因為許多人都忙著回家過年,我們光是在收費站就等了十多分鍾,後麵還有汽車源源不斷的加入,像貪吃蛇,隻是永遠不用擔心撞到自己身體的一部分。
終於,快到我們了。一輛汽車緩緩的從站口出來,緩緩的經過我的旁邊,我抬起眼皮隨意的瞟了一眼,看見車裏一個長發飄飄的女生正驚奇的盯著我,年紀和我相仿,長得挺漂亮,但我描繪不出來,因為我隻是看了一眼,便又沉沉的睡去。
那個時候,天已近黃昏。
當我再次醒來的時候,我們正行駛在車水馬龍的公路上,四周霓虹燈閃爍,許多商店門口掛上了紅通通的燈籠,街道上人來人往。路過公園時,我看見那裏的人們手裏閃爍著煙花,一棵大樹下麵放著一個小音箱,許多大媽在那裏載歌載舞,黑漆漆的夜空不時被五顏六色的煙火照亮。
原來,這個我生活了十多年的城市,也有這麼熱鬧的一麵。
我像一隻井底之蛙,總是足不出戶,我看見天是黑的,便認為它永遠都是黑的,但它現在被煙火照亮了;我看見人心的冷的,便認為它永遠都是冷的,但它現在被人性照亮了;我看見這個城市是死寂的,便認為它永遠都是死寂的,但它現在被煙火、人心、人性照亮了,我為我曾經的無知愚昧感到可笑。
我明白了,他們,代表的隻是一部分人而已。
“幾點了?”我問。

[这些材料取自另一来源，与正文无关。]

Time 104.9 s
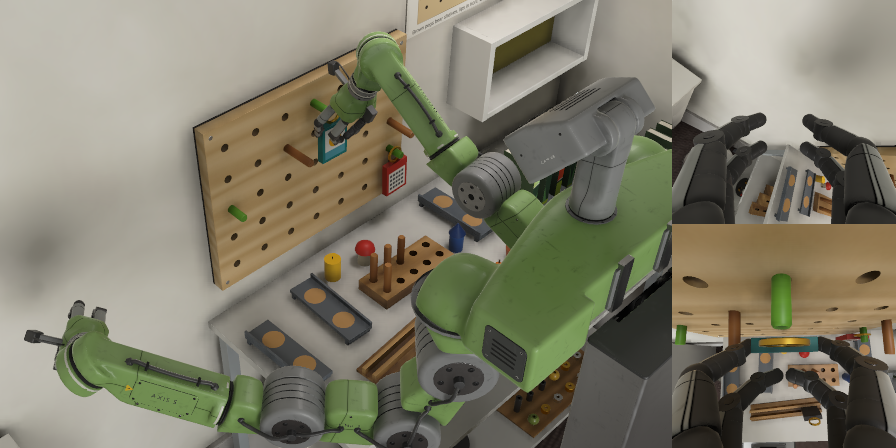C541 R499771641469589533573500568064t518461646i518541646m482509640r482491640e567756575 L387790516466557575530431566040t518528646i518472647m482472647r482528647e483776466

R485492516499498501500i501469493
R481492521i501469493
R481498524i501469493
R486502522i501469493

睡了一覺,我感覺好了很多。
“七點十分。”楊子風看了一眼斜下方回答。
“餓了?”他停了一下,說。
被他這麼一說,睡了四五個小時,我確實有些餓了,胃裏空空的。
“先吃點三明治吧。”他用下巴指了指擋風玻璃前的白色塑料袋。
我拿過來看了看,樣子一般。還是先吃一個抵擋一會兒吧,我心裏想。
我咬了一口,楊子風看了我一眼,問:“還可以吧?”
味道是挺好,但我還是習慣說:“一般。”
楊子風癟癟嘴不說話了。
車子又行駛了幾分鍾,停在了一棟白色的建築物旁——一棟用白色瓷磚砌成的房屋,也可以說是別墅,因為它有前院和後院,總共有四層樓。

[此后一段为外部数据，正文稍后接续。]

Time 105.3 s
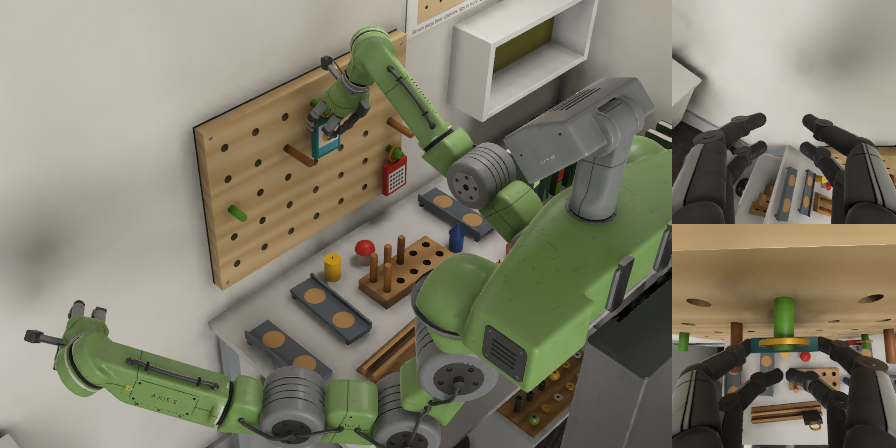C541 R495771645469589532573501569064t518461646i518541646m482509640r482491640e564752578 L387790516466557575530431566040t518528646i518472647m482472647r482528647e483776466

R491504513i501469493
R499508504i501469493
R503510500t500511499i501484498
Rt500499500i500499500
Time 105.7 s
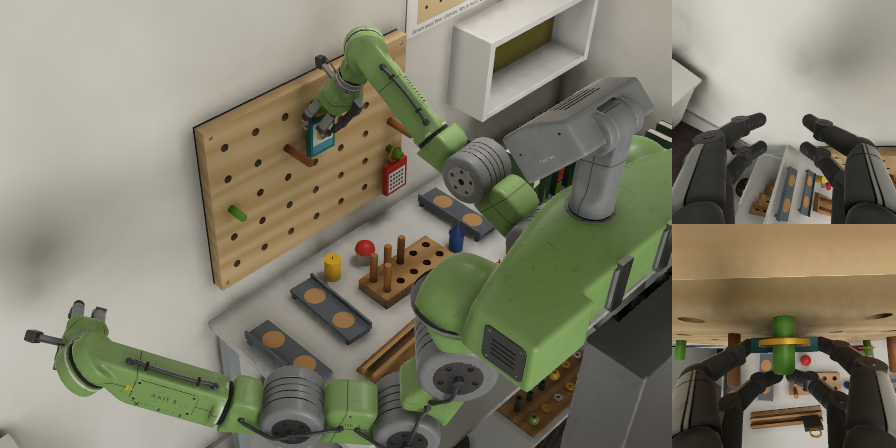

有些瓷磚已經發黃,長了些許青苔,鐵門微微打開,露出一條縫,我可以聽見院子裏傳來的犬吠,看見透過窗戶忽明忽暗的微光,還有院落忽的亮起的煙火,接著一陣陣歡快的如銀鈴般的笑聲傳入我的耳朵。
我靜靜的看著眼前這棟房屋,頓時許多記憶從內心深處奔湧而出,仿佛要衝出我的身體。
“你帶我來這裏幹什麼?”我努力抑製住情緒,心平氣和的問。我看見楊子風正在吃三明治,嘴裏塞的鼓鼓的,他茫然的看著我。

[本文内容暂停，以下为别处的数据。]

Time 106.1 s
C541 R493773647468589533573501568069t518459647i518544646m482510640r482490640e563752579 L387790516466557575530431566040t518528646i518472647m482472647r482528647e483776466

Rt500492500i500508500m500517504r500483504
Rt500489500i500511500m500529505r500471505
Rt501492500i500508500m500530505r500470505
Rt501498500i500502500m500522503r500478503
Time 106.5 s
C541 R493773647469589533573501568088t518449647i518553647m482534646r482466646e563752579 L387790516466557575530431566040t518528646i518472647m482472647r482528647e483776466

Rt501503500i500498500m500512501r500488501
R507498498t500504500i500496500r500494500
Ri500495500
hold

“什麼幹什麼?我隻是停下來吃個三明治,開車很累的。”楊子風含糊不清的說,似乎什麼都不知道。
他隻是停下吃東西而已,沒有別的意思,這隻是偶然,隻是巧合,我不能遷怒於他,不能對他發火,我不是這樣的人,我不是一個脾氣暴躁的人……我不是……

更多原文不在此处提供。